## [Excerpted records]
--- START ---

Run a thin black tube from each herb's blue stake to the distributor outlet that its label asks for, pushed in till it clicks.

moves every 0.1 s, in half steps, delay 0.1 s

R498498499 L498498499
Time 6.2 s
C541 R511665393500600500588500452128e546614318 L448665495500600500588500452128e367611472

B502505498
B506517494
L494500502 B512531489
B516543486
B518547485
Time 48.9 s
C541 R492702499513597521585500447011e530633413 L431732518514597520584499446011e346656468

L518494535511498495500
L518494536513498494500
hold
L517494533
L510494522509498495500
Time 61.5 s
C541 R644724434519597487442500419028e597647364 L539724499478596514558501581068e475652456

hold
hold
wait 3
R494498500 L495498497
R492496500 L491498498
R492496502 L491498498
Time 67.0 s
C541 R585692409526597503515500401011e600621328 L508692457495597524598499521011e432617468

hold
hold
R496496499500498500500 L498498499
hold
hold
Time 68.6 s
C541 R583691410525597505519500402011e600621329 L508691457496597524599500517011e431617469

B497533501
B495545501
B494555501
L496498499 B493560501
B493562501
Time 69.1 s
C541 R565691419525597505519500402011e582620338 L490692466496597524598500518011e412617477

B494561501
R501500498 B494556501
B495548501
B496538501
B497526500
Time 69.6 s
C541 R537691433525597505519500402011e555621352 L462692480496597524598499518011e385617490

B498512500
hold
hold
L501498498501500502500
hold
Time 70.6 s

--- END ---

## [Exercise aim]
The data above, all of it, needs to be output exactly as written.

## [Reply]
Run a thin black tube from each herb's blue stake to the distributor outlet that its label asks for, pushed in till it clicks.

moves every 0.1 s, in half steps, delay 0.1 s

R498498499 L498498499
Time 6.2 s
C541 R511665393500600500588500452128e546614318 L448665495500600500588500452128e367611472

B502505498
B506517494
L494500502 B512531489
B516543486
B518547485
Time 48.9 s
C541 R492702499513597521585500447011e530633413 L431732518514597520584499446011e346656468

L518494535511498495500
L518494536513498494500
hold
L517494533
L510494522509498495500
Time 61.5 s
C541 R644724434519597487442500419028e597647364 L539724499478596514558501581068e475652456

hold
hold
wait 3
R494498500 L495498497
R492496500 L491498498
R492496502 L491498498
Time 67.0 s
C541 R585692409526597503515500401011e600621328 L508692457495597524598499521011e432617468

hold
hold
R496496499500498500500 L498498499
hold
hold
Time 68.6 s
C541 R583691410525597505519500402011e600621329 L508691457496597524599500517011e431617469

B497533501
B495545501
B494555501
L496498499 B493560501
B493562501
Time 69.1 s
C541 R565691419525597505519500402011e582620338 L490692466496597524598500518011e412617477

B494561501
R501500498 B494556501
B495548501
B496538501
B497526500
Time 69.6 s
C541 R537691433525597505519500402011e555621352 L462692480496597524598499518011e385617490

B498512500
hold
hold
L501498498501500502500
hold
Time 70.6 s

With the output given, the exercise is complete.